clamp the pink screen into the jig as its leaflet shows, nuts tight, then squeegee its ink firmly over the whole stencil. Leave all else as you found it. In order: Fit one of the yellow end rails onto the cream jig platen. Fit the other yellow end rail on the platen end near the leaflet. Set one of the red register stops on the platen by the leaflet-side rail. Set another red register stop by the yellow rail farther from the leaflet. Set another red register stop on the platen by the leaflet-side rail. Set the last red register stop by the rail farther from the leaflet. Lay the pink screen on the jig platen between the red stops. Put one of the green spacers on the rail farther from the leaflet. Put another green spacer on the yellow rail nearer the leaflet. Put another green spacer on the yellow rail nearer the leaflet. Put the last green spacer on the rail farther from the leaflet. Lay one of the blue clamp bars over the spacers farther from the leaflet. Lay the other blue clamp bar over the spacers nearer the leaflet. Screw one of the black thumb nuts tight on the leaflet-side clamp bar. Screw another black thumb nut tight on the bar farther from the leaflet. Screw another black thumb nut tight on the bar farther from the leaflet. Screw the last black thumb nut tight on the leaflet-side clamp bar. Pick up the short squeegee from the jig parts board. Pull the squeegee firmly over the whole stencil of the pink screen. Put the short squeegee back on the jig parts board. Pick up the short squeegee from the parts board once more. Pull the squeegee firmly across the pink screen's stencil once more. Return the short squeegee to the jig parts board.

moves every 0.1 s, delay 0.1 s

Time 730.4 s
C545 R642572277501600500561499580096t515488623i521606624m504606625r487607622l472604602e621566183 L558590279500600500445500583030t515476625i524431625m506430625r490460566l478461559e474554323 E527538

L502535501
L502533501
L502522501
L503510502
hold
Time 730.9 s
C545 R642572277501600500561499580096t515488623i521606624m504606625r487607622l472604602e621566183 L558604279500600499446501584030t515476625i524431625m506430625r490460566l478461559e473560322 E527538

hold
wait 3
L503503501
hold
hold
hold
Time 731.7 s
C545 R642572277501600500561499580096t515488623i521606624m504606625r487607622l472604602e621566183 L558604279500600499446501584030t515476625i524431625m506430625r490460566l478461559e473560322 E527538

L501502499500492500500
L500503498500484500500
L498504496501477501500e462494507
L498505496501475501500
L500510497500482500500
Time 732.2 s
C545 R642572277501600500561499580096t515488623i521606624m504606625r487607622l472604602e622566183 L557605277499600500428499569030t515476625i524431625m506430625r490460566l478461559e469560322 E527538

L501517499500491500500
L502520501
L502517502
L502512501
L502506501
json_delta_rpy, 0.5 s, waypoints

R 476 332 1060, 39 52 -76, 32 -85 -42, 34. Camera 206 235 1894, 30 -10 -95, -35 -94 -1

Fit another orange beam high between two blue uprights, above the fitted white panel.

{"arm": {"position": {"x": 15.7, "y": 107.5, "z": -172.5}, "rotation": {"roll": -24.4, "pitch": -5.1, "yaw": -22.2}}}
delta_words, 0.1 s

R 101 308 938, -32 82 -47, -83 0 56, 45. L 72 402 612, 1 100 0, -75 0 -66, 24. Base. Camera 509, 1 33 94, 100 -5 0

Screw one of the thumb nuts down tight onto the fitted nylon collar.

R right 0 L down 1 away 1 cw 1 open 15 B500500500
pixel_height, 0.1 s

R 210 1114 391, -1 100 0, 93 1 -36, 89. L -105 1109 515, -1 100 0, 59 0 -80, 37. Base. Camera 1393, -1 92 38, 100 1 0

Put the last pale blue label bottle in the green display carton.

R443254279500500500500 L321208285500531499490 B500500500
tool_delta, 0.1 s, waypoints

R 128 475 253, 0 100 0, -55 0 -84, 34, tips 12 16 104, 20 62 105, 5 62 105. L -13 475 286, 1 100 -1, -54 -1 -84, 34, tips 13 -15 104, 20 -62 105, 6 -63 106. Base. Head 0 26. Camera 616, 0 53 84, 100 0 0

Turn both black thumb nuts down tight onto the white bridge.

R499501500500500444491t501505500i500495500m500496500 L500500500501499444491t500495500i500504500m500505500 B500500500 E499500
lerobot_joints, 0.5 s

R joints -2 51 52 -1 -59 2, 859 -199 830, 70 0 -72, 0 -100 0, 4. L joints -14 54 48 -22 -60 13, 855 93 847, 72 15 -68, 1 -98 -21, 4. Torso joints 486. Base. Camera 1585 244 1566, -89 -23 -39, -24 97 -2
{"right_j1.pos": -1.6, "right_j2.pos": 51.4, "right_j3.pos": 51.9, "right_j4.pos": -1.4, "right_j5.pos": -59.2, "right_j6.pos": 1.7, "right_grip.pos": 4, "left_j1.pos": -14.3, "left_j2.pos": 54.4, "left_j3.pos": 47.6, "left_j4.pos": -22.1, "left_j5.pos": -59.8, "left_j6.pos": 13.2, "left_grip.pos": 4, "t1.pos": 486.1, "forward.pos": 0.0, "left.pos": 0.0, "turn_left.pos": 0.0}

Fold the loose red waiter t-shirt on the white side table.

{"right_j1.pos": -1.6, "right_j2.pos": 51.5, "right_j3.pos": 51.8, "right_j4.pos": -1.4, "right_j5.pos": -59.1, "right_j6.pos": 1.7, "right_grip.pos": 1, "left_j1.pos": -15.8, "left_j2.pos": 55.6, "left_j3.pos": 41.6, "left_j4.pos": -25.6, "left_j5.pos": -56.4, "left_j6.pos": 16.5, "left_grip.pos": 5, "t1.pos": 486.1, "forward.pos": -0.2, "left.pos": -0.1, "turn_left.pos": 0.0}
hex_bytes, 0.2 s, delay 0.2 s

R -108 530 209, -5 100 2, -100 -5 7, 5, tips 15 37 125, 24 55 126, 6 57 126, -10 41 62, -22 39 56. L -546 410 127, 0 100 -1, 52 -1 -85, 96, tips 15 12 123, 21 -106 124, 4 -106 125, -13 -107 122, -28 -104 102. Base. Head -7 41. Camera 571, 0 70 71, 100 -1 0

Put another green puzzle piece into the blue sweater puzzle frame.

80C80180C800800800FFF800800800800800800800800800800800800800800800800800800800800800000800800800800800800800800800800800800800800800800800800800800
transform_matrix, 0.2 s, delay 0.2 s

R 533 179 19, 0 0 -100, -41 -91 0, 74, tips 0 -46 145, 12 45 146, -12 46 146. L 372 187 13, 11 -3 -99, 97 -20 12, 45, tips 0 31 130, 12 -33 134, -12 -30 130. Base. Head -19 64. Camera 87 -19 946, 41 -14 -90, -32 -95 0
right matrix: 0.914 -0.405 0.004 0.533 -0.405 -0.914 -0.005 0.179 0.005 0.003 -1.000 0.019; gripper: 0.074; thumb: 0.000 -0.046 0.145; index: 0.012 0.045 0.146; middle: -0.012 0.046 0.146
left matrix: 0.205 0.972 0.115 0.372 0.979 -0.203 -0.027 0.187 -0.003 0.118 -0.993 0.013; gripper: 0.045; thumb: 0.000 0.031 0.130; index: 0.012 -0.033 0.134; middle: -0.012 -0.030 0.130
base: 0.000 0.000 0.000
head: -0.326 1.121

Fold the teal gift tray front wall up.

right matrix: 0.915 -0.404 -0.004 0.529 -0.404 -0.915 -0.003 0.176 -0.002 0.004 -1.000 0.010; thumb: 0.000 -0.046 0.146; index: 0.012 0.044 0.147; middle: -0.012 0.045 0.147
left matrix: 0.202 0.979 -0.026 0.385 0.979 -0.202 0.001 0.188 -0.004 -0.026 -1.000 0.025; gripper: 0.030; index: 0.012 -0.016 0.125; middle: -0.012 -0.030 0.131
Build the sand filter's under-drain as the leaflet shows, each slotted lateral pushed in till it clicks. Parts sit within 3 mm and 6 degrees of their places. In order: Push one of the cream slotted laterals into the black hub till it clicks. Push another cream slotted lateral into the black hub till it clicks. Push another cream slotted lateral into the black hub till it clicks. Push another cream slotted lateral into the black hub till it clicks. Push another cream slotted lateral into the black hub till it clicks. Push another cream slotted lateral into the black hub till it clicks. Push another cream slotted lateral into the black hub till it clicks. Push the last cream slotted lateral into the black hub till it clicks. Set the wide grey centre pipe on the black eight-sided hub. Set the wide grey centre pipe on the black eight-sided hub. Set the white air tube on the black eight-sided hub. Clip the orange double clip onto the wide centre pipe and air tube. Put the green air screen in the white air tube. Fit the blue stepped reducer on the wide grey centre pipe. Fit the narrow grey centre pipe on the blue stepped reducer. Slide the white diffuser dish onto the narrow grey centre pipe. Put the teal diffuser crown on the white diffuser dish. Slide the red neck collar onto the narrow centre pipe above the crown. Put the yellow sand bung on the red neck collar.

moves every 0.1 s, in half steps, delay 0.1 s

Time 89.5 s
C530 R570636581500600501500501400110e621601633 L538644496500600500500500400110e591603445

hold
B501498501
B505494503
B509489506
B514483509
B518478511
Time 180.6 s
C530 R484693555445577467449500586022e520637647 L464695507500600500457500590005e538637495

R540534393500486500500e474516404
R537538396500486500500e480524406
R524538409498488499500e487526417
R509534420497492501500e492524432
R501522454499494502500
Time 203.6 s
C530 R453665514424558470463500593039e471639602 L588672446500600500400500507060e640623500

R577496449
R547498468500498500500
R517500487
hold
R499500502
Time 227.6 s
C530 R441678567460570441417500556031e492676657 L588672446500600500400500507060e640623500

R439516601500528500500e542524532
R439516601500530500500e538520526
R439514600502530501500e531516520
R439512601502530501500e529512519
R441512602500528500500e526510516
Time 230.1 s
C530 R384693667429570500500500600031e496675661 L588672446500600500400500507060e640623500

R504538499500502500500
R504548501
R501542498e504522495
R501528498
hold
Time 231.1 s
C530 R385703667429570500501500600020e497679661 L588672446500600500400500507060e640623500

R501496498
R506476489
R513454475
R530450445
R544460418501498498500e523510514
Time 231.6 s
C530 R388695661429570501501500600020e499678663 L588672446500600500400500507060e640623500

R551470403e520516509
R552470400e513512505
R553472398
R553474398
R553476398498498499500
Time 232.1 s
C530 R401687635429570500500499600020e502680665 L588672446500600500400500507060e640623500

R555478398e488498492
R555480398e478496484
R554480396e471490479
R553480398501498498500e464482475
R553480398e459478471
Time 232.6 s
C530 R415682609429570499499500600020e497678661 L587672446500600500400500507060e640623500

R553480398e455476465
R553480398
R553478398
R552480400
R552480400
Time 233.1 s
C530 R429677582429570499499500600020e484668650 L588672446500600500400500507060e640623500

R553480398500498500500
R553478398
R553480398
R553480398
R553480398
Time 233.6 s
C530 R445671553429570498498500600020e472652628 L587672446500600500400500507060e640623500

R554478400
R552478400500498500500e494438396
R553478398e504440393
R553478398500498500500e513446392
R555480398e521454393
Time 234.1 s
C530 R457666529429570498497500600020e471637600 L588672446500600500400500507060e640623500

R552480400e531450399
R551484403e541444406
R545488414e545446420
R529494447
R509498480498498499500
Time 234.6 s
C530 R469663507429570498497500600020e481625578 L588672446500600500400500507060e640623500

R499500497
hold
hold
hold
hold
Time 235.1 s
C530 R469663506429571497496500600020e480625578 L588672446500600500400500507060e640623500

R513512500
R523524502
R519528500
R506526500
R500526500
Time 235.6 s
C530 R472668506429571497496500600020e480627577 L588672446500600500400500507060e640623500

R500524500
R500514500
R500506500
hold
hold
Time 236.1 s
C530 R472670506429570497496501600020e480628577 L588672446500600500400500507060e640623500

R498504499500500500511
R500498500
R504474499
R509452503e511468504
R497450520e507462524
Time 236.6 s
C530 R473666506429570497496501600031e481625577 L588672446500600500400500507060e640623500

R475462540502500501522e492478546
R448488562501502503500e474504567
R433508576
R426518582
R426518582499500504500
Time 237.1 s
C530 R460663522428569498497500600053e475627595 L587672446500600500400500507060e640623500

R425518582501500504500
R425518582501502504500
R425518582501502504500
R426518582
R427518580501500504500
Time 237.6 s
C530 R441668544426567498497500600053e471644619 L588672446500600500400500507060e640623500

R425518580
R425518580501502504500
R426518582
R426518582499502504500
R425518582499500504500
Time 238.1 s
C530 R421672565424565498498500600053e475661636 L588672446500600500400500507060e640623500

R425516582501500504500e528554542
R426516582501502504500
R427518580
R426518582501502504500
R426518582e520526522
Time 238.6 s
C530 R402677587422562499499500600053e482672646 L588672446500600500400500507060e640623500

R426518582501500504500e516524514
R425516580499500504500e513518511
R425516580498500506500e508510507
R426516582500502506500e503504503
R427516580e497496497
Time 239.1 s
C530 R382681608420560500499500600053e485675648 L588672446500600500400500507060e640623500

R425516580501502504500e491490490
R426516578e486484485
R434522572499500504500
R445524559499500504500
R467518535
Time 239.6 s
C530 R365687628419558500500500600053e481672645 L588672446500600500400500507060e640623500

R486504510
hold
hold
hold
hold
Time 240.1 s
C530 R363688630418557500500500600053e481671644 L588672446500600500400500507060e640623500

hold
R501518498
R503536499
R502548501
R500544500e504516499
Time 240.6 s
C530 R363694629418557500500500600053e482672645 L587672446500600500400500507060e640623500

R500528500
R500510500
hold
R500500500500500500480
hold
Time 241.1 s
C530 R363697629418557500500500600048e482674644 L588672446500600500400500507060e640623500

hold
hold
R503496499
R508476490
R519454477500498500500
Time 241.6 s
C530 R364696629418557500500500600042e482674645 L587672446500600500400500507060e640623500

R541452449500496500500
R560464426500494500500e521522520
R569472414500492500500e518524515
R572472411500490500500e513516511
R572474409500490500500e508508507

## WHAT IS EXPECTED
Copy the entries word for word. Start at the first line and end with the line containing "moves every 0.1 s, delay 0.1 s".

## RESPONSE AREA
clamp the pink screen into the jig as its leaflet shows, nuts tight, then squeegee its ink firmly over the whole stencil. Leave all else as you found it. In order: Fit one of the yellow end rails onto the cream jig platen. Fit the other yellow end rail on the platen end near the leaflet. Set one of the red register stops on the platen by the leaflet-side rail. Set another red register stop by the yellow rail farther from the leaflet. Set another red register stop on the platen by the leaflet-side rail. Set the last red register stop by the rail farther from the leaflet. Lay the pink screen on the jig platen between the red stops. Put one of the green spacers on the rail farther from the leaflet. Put another green spacer on the yellow rail nearer the leaflet. Put another green spacer on the yellow rail nearer the leaflet. Put the last green spacer on the rail farther from the leaflet. Lay one of the blue clamp bars over the spacers farther from the leaflet. Lay the other blue clamp bar over the spacers nearer the leaflet. Screw one of the black thumb nuts tight on the leaflet-side clamp bar. Screw another black thumb nut tight on the bar farther from the leaflet. Screw another black thumb nut tight on the bar farther from the leaflet. Screw the last black thumb nut tight on the leaflet-side clamp bar. Pick up the short squeegee from the jig parts board. Pull the squeegee firmly over the whole stencil of the pink screen. Put the short squeegee back on the jig parts board. Pick up the short squeegee from the parts board once more. Pull the squeegee firmly across the pink screen's stencil once more. Return the short squeegee to the jig parts board.

moves every 0.1 s, delay 0.1 s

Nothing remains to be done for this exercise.